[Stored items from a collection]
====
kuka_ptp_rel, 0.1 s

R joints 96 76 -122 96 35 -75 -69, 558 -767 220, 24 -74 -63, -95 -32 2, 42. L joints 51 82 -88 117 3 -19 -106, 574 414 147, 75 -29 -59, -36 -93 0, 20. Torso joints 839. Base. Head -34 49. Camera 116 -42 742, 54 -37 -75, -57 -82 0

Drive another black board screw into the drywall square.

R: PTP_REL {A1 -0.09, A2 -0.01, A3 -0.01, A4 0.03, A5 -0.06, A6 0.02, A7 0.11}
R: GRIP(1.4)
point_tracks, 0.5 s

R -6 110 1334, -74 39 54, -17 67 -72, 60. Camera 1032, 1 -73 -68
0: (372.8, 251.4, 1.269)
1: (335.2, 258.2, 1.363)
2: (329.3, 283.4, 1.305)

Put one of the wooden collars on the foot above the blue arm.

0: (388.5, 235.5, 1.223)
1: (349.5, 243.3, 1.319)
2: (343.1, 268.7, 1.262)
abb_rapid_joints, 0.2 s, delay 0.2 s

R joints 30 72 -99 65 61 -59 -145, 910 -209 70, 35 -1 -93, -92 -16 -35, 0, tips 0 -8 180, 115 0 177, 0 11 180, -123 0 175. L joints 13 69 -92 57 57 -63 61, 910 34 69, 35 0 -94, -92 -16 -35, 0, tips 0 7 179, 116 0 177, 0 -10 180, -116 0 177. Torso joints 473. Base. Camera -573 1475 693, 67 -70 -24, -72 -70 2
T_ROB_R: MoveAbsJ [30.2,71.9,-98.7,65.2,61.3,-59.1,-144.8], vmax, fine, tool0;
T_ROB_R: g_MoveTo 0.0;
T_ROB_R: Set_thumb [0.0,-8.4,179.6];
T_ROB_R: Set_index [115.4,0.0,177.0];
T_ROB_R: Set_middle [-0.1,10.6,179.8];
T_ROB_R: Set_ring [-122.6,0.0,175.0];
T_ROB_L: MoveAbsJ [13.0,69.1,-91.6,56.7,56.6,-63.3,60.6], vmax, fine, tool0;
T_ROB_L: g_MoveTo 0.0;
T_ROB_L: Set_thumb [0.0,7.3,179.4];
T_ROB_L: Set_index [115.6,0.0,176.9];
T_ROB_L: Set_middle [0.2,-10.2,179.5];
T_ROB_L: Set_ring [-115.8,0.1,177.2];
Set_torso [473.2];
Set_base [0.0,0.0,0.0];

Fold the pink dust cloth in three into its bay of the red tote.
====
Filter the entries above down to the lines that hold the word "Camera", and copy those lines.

R joints 96 76 -122 96 35 -75 -69, 558 -767 220, 24 -74 -63, -95 -32 2, 42. L joints 51 82 -88 117 3 -19 -106, 574 414 147, 75 -29 -59, -36 -93 0, 20. Torso joints 839. Base. Head -34 49. Camera 116 -42 742, 54 -37 -75, -57 -82 0
R -6 110 1334, -74 39 54, -17 67 -72, 60. Camera 1032, 1 -73 -68
R joints 30 72 -99 65 61 -59 -145, 910 -209 70, 35 -1 -93, -92 -16 -35, 0, tips 0 -8 180, 115 0 177, 0 11 180, -123 0 175. L joints 13 69 -92 57 57 -63 61, 910 34 69, 35 0 -94, -92 -16 -35, 0, tips 0 7 179, 116 0 177, 0 -10 180, -116 0 177. Torso joints 473. Base. Camera -573 1475 693, 67 -70 -24, -72 -70 2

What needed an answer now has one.